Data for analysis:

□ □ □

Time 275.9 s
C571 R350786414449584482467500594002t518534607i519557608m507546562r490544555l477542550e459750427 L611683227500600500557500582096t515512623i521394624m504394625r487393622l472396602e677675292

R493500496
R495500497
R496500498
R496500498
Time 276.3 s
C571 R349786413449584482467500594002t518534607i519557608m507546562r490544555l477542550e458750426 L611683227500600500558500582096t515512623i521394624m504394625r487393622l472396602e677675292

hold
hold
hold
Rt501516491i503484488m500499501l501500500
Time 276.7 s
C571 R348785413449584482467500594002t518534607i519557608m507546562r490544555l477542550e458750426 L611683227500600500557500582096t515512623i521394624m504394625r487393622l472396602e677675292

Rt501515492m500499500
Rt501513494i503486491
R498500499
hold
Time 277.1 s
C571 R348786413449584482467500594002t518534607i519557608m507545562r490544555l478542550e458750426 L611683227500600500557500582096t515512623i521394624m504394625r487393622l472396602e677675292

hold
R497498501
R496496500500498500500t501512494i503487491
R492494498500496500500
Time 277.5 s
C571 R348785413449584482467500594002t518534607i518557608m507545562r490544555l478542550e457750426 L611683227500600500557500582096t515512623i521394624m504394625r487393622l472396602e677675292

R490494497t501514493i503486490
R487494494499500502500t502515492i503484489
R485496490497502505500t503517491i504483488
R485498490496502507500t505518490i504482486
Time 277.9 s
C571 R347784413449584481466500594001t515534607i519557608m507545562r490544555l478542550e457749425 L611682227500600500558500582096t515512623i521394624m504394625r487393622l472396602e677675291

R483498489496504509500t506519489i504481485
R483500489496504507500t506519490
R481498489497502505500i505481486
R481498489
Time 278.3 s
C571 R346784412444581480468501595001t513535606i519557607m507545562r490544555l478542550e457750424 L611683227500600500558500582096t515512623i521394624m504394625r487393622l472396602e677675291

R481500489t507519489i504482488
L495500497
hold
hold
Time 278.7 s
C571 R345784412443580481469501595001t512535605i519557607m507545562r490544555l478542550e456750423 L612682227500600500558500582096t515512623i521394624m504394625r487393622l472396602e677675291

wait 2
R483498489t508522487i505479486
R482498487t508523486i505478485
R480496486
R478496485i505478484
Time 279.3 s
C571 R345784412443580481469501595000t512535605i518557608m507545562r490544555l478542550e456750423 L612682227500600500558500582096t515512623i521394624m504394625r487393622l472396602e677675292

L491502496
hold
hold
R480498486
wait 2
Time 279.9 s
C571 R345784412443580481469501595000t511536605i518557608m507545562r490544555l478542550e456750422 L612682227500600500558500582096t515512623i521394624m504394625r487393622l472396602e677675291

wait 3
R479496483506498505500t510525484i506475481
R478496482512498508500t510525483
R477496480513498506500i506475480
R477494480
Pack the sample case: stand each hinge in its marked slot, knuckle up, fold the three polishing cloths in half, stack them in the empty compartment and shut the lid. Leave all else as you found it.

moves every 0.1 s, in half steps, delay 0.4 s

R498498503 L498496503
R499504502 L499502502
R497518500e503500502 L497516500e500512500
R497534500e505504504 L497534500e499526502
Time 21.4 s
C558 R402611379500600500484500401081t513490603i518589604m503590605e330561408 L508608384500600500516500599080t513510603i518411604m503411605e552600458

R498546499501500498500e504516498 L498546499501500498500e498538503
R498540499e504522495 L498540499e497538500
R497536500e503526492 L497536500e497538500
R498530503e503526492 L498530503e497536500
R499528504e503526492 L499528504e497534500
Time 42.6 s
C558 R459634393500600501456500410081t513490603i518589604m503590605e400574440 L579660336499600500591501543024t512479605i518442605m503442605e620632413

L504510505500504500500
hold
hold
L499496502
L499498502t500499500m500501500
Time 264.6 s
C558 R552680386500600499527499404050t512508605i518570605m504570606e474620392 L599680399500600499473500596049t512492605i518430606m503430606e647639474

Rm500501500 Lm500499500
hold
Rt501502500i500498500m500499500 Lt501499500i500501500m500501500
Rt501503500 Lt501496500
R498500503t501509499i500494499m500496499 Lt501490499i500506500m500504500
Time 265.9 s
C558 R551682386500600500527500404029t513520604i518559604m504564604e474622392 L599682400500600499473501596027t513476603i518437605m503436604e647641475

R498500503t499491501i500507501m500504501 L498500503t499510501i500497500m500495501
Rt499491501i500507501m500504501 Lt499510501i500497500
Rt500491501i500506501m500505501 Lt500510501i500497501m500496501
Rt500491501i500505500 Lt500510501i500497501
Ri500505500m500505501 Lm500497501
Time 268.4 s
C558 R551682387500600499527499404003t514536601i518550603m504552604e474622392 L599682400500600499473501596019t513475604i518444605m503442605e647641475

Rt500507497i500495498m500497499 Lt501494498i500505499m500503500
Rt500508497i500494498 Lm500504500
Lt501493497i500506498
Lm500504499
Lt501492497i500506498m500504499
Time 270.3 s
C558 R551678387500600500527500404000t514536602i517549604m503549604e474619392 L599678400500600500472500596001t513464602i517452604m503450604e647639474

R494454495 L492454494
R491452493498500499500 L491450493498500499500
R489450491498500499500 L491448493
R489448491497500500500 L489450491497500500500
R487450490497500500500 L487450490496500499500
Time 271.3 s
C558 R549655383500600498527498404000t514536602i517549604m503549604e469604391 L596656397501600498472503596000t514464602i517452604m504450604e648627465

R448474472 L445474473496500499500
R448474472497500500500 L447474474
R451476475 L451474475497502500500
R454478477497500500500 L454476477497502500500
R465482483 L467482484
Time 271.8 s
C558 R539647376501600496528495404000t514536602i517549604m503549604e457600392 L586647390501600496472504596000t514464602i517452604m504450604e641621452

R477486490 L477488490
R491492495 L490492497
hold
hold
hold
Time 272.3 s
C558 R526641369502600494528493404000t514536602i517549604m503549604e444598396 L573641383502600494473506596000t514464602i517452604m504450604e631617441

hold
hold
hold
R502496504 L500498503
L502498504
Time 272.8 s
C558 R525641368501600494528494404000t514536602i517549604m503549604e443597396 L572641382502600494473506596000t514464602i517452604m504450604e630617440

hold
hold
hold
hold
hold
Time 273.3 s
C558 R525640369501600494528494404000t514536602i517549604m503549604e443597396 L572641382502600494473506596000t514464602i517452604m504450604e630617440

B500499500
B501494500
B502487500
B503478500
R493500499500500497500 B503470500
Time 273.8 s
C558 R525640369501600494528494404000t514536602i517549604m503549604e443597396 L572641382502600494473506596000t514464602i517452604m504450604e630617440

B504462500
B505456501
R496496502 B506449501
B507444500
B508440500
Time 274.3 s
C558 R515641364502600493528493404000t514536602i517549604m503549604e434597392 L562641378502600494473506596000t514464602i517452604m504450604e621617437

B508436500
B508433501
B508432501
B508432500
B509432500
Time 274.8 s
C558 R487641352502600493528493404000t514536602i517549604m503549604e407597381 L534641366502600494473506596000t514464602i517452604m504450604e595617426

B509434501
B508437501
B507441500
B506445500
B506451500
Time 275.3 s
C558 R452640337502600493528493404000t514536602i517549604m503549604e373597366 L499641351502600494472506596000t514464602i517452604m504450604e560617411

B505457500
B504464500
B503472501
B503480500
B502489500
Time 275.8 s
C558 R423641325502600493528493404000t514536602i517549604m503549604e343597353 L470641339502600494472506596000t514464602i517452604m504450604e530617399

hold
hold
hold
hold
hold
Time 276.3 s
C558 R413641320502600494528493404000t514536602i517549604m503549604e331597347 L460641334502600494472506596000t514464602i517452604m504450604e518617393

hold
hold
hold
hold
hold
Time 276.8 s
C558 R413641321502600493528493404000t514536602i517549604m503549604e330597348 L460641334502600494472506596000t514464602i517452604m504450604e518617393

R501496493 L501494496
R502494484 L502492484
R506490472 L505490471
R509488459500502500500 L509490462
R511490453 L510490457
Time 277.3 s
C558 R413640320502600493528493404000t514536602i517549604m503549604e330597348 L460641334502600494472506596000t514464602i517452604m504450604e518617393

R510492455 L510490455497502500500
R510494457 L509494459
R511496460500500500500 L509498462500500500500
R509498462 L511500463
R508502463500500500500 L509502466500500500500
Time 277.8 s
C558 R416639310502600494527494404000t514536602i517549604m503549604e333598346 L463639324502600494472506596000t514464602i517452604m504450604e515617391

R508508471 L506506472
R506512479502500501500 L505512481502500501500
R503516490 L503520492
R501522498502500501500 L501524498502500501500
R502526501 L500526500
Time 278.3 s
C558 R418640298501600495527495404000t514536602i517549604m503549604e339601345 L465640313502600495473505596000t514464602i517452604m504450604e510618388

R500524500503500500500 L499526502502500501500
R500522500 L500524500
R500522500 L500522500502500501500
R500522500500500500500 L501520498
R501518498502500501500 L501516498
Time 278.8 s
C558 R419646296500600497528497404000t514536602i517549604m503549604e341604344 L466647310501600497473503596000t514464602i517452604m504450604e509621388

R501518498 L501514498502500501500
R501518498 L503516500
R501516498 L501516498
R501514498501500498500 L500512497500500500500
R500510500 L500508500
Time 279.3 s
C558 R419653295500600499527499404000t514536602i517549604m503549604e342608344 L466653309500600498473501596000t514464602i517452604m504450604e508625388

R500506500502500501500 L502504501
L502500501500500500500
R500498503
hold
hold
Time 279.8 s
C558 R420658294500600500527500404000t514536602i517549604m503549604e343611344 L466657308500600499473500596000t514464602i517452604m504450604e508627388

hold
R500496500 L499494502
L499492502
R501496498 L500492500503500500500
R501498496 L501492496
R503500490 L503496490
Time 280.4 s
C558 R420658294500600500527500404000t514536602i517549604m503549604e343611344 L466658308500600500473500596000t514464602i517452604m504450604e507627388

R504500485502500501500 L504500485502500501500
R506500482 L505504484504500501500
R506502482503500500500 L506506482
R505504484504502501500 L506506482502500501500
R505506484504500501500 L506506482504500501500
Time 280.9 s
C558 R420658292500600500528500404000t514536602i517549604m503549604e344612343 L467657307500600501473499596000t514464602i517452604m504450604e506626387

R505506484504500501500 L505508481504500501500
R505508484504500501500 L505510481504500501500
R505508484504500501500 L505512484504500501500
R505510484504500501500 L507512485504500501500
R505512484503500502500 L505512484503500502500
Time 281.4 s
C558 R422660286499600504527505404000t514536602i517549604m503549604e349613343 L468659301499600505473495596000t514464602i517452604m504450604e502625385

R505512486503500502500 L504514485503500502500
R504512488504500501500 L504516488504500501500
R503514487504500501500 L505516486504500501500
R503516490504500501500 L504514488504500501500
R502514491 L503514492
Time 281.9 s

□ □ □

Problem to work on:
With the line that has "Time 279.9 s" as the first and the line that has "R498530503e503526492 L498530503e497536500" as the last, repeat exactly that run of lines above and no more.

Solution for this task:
Time 279.9 s
C571 R345784412443580481469501595000t511536605i518557608m507545562r490544555l478542550e456750422 L612682227500600500558500582096t515512623i521394624m504394625r487393622l472396602e677675291

wait 3
R479496483506498505500t510525484i506475481
R478496482512498508500t510525483
R477496480513498506500i506475480
R477494480
Pack the sample case: stand each hinge in its marked slot, knuckle up, fold the three polishing cloths in half, stack them in the empty compartment and shut the lid. Leave all else as you found it.

moves every 0.1 s, in half steps, delay 0.4 s

R498498503 L498496503
R499504502 L499502502
R497518500e503500502 L497516500e500512500
R497534500e505504504 L497534500e499526502
Time 21.4 s
C558 R402611379500600500484500401081t513490603i518589604m503590605e330561408 L508608384500600500516500599080t513510603i518411604m503411605e552600458

R498546499501500498500e504516498 L498546499501500498500e498538503
R498540499e504522495 L498540499e497538500
R497536500e503526492 L497536500e497538500
R498530503e503526492 L498530503e497536500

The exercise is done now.